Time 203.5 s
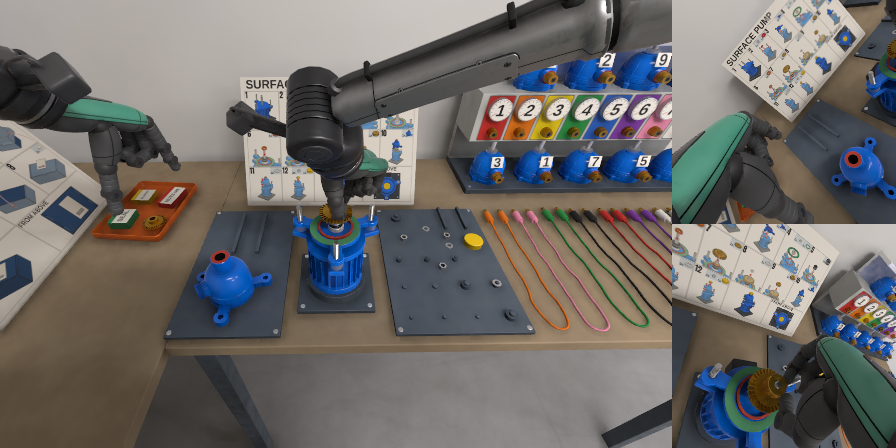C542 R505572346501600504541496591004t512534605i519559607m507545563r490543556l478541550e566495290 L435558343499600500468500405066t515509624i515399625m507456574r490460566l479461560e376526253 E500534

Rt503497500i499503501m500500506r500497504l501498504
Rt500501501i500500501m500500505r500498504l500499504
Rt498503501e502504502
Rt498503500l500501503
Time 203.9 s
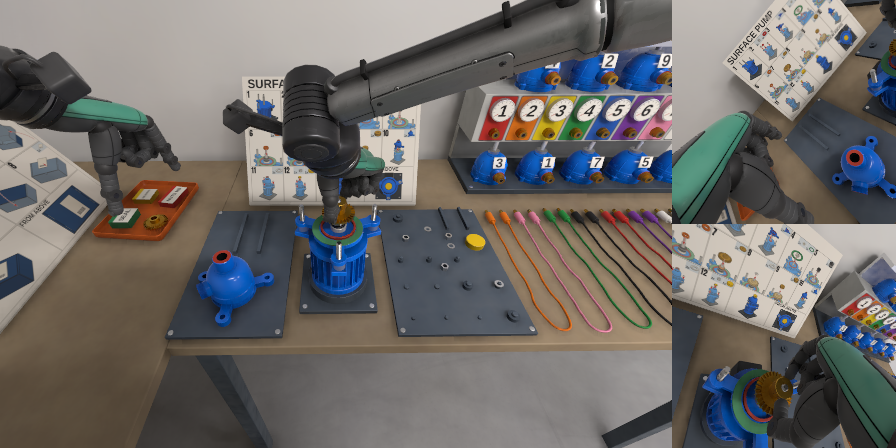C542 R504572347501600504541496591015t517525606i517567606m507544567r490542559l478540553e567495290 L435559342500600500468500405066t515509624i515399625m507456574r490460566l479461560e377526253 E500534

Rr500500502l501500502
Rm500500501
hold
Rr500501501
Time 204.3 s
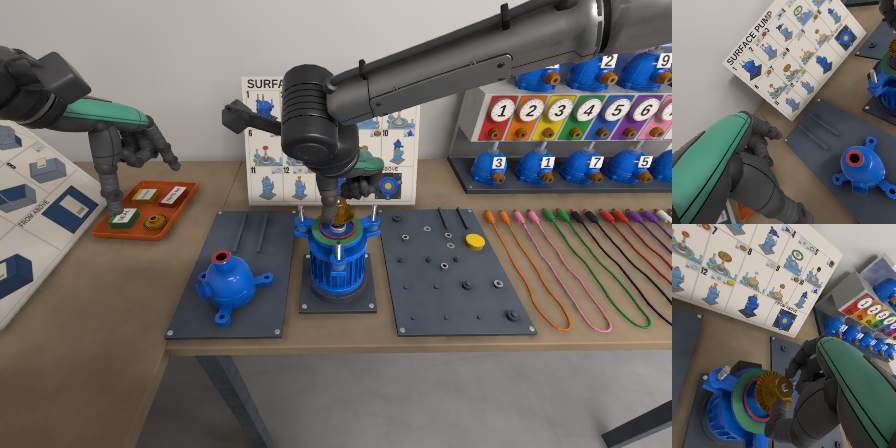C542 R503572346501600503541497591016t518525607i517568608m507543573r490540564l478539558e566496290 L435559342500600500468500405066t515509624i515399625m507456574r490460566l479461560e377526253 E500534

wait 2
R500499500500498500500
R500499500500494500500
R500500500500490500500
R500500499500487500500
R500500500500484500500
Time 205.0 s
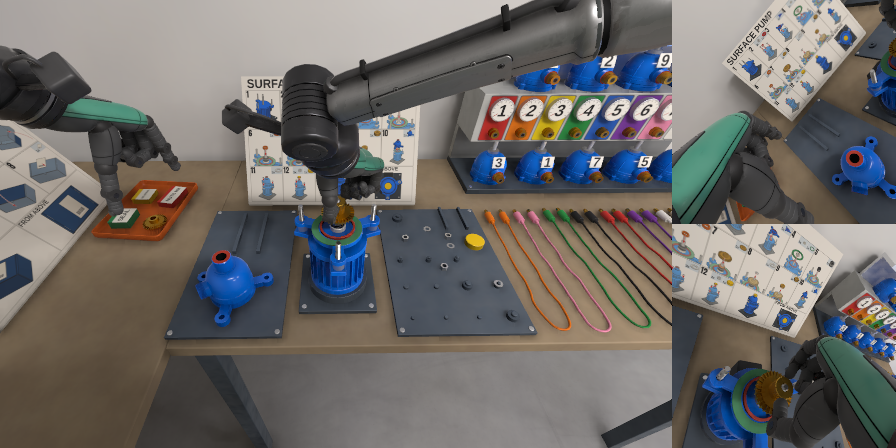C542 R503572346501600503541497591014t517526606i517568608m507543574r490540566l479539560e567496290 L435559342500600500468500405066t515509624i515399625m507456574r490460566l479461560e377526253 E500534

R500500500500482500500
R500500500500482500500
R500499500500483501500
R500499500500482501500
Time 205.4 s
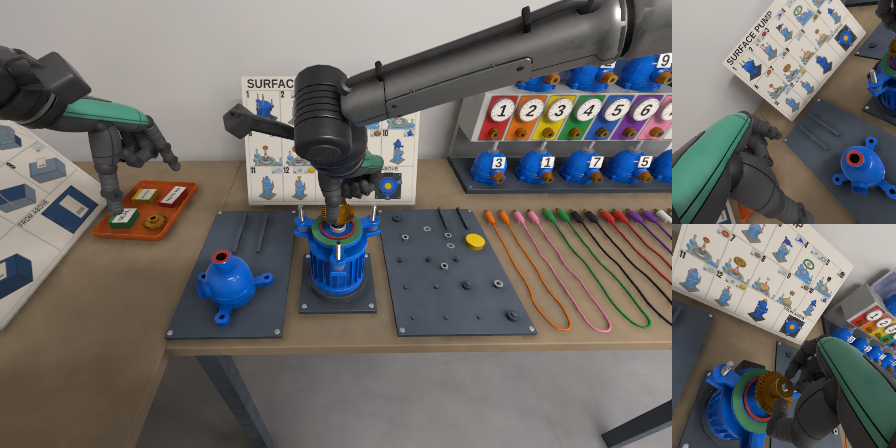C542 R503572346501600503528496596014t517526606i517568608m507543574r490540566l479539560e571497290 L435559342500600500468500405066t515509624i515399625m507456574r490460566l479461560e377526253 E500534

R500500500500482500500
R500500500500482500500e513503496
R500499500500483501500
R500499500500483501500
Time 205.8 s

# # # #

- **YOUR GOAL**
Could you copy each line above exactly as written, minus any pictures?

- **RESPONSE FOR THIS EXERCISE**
Time 203.5 s
C542 R505572346501600504541496591004t512534605i519559607m507545563r490543556l478541550e566495290 L435558343499600500468500405066t515509624i515399625m507456574r490460566l479461560e376526253 E500534

Rt503497500i499503501m500500506r500497504l501498504
Rt500501501i500500501m500500505r500498504l500499504
Rt498503501e502504502
Rt498503500l500501503
Time 203.9 s
C542 R504572347501600504541496591015t517525606i517567606m507544567r490542559l478540553e567495290 L435559342500600500468500405066t515509624i515399625m507456574r490460566l479461560e377526253 E500534

Rr500500502l501500502
Rm500500501
hold
Rr500501501
Time 204.3 s
C542 R503572346501600503541497591016t518525607i517568608m507543573r490540564l478539558e566496290 L435559342500600500468500405066t515509624i515399625m507456574r490460566l479461560e377526253 E500534

wait 2
R500499500500498500500
R500499500500494500500
R500500500500490500500
R500500499500487500500
R500500500500484500500
Time 205.0 s
C542 R503572346501600503541497591014t517526606i517568608m507543574r490540566l479539560e567496290 L435559342500600500468500405066t515509624i515399625m507456574r490460566l479461560e377526253 E500534

R500500500500482500500
R500500500500482500500
R500499500500483501500
R500499500500482501500
Time 205.4 s
C542 R503572346501600503528496596014t517526606i517568608m507543574r490540566l479539560e571497290 L435559342500600500468500405066t515509624i515399625m507456574r490460566l479461560e377526253 E500534

R500500500500482500500
R500500500500482500500e513503496
R500499500500483501500
R500499500500483501500
Time 205.8 s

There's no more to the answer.